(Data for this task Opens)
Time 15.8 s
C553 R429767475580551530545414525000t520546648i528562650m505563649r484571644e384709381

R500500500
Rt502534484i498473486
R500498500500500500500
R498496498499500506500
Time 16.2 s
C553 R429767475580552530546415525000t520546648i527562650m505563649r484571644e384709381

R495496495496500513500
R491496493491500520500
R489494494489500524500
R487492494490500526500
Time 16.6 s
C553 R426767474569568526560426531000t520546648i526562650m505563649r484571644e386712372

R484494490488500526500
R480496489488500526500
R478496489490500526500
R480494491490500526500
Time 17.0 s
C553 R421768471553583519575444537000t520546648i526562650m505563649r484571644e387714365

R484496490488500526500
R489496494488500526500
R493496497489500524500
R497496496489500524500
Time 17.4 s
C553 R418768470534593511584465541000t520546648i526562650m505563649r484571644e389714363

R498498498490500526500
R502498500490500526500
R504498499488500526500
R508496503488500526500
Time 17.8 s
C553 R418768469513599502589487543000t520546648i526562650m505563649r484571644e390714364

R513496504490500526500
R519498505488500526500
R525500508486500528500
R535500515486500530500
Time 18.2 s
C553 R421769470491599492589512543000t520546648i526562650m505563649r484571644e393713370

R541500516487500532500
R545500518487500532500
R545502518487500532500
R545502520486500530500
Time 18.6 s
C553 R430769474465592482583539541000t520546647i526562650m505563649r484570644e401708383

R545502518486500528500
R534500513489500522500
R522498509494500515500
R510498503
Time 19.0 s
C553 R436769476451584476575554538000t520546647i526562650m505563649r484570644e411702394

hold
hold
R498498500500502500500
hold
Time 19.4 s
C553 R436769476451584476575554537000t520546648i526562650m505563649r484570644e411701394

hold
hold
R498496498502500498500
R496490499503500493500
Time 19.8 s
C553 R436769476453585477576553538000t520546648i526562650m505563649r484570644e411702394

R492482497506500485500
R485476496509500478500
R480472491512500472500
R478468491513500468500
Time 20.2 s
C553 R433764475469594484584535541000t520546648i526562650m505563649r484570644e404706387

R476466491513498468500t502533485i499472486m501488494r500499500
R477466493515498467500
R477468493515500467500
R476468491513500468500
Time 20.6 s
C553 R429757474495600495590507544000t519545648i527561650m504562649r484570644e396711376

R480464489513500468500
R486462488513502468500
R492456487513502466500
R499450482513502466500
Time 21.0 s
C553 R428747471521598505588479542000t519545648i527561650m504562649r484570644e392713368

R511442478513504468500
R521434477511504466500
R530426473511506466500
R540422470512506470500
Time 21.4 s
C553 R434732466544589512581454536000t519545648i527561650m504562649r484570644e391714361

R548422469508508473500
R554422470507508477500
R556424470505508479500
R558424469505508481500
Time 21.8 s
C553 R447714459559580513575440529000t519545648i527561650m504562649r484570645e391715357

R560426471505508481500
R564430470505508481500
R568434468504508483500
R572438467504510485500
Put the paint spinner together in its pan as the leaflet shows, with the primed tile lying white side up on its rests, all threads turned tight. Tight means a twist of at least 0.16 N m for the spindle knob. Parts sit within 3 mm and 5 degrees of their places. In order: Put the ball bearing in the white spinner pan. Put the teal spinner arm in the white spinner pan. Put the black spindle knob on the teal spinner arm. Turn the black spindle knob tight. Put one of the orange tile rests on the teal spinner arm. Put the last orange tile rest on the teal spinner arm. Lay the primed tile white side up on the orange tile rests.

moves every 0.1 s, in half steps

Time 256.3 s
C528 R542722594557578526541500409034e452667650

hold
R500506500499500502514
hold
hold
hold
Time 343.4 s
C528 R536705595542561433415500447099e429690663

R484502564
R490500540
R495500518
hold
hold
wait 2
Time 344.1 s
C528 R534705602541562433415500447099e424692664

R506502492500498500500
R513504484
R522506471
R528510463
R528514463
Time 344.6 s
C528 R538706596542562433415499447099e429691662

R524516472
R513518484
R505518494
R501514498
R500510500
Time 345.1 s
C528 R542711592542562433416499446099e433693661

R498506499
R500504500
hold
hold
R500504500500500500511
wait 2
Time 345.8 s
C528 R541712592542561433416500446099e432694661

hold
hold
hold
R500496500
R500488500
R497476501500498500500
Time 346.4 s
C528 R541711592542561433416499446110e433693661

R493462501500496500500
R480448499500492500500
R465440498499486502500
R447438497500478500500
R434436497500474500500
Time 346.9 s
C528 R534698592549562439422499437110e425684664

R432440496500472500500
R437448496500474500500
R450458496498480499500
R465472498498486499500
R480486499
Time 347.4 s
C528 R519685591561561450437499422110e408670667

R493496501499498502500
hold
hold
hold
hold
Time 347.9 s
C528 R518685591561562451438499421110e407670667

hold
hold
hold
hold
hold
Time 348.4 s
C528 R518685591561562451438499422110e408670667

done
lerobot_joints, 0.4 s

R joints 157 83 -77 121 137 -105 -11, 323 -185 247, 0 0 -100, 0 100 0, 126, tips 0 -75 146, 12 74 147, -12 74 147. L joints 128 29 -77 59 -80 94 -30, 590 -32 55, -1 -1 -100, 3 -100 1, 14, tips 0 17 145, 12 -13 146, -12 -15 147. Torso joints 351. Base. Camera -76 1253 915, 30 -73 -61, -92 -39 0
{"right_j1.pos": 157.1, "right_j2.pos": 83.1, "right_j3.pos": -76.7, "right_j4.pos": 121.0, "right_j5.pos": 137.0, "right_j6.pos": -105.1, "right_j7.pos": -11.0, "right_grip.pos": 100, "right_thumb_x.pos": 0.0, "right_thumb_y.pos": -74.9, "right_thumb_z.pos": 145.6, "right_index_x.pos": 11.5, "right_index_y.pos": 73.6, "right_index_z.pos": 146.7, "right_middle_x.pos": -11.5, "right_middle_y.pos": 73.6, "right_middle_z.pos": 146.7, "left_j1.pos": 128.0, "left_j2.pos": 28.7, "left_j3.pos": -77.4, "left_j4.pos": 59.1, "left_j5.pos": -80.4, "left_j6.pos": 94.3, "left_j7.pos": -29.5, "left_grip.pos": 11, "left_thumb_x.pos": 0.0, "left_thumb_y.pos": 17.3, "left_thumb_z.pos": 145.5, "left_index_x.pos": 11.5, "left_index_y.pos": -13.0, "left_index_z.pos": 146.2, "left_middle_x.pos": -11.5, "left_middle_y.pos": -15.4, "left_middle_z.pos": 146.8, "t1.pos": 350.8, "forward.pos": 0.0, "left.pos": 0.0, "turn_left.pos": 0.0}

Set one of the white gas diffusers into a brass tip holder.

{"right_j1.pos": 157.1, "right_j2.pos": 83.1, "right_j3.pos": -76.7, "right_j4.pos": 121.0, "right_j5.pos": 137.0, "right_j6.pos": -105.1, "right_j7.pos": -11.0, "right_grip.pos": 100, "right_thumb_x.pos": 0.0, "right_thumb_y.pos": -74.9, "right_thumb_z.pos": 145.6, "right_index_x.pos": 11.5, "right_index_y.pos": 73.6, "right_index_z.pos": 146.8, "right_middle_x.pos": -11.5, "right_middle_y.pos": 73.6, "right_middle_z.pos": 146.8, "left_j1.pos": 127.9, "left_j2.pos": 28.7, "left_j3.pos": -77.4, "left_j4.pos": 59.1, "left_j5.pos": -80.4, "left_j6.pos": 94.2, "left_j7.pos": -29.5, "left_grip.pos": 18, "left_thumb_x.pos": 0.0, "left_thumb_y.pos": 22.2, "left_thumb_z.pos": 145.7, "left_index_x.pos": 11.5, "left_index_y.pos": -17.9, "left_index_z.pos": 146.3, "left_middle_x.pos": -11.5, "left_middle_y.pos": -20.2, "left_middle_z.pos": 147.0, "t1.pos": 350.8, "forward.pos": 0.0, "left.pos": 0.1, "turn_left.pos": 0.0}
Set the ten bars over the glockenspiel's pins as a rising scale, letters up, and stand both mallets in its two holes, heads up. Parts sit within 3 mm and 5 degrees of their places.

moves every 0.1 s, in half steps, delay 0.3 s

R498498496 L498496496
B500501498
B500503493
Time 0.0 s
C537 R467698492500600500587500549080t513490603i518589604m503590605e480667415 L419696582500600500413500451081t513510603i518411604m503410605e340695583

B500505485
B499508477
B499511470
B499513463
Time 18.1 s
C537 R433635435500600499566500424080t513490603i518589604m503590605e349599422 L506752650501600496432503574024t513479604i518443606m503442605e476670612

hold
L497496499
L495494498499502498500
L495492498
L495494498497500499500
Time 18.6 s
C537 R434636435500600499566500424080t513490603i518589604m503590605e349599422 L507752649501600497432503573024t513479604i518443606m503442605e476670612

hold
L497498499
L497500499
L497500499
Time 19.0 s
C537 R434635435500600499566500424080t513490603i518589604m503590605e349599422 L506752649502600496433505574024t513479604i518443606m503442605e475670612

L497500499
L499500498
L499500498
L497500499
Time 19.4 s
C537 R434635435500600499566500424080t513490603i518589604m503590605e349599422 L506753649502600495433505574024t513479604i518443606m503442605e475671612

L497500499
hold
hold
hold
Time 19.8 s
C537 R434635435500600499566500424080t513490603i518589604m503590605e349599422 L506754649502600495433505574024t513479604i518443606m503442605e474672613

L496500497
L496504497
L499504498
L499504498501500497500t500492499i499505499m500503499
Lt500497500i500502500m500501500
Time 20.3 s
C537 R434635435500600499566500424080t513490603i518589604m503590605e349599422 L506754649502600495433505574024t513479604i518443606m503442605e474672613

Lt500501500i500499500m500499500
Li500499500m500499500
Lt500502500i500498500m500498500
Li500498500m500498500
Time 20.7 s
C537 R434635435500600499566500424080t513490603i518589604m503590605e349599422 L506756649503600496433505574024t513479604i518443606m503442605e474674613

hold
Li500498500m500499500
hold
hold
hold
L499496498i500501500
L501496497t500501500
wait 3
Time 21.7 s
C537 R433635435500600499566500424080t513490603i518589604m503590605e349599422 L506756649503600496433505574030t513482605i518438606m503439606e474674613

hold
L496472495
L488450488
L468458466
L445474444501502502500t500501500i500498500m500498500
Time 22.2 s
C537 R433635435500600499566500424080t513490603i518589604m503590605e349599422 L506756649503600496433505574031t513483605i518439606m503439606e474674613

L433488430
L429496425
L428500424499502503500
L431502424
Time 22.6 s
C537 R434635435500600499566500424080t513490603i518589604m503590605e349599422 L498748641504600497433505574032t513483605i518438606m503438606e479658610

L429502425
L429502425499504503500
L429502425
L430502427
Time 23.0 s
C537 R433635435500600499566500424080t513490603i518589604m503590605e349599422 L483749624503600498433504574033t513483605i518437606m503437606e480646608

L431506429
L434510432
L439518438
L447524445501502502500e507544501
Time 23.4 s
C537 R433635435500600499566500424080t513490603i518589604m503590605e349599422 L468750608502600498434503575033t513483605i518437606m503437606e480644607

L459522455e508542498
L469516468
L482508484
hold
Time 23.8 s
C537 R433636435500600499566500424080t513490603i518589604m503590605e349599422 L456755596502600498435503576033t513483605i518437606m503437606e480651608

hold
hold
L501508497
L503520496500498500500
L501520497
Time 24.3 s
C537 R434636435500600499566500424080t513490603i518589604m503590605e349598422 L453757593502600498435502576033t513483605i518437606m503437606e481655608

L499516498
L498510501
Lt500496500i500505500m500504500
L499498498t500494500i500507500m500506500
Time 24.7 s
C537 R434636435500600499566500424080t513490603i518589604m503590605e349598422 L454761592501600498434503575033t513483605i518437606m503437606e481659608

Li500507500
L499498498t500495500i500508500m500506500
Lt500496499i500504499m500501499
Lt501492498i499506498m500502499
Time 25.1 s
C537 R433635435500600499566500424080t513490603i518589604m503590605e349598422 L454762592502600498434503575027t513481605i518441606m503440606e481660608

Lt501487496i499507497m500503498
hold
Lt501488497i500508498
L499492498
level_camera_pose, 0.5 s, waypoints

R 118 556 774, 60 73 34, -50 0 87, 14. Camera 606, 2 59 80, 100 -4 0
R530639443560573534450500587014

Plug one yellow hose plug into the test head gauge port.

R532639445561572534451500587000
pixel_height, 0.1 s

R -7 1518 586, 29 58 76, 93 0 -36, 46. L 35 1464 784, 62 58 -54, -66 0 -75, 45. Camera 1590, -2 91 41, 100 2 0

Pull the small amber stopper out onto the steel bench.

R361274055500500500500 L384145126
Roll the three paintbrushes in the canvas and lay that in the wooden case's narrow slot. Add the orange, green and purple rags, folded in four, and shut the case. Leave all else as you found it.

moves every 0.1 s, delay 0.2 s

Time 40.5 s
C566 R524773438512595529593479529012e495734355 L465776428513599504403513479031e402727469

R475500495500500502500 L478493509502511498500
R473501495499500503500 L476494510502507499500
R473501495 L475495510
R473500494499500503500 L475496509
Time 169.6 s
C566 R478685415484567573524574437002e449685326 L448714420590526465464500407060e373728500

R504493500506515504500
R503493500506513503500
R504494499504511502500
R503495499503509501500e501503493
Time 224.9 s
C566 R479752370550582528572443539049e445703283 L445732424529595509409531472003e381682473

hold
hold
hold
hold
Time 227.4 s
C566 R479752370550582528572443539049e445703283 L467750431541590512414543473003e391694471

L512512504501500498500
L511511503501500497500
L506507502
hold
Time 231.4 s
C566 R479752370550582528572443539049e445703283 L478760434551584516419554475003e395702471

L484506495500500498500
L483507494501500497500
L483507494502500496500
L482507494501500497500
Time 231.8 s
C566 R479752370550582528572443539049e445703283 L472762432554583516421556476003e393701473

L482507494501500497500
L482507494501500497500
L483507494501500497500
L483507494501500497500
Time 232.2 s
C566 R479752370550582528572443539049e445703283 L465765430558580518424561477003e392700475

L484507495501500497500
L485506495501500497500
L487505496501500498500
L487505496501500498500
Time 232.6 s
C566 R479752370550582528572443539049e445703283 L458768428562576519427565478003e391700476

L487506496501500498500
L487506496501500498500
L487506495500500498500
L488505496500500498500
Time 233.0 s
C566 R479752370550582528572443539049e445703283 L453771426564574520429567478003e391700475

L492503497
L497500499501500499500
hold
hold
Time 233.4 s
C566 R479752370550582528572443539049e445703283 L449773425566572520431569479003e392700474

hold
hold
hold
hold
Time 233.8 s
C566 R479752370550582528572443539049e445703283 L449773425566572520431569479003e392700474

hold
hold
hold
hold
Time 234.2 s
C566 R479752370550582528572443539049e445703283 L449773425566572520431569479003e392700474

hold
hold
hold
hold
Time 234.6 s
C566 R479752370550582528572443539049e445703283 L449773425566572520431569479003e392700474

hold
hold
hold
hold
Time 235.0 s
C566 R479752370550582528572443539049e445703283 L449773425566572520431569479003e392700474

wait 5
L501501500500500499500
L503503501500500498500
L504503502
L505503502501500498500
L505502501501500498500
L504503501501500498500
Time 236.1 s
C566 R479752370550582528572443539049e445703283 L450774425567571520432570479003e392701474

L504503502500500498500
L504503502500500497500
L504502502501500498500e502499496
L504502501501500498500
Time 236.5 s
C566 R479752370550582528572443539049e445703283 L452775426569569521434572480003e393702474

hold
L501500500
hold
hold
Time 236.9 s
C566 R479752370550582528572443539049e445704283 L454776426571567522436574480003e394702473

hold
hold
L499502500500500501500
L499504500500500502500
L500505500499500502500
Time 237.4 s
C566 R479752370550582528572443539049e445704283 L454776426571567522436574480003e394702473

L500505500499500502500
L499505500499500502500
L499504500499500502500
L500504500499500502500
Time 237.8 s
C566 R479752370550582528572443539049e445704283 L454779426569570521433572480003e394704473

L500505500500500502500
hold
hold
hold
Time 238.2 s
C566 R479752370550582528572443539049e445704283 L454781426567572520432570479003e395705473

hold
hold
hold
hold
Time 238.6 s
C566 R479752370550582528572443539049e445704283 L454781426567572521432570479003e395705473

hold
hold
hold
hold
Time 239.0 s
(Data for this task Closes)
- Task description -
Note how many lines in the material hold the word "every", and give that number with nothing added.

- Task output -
3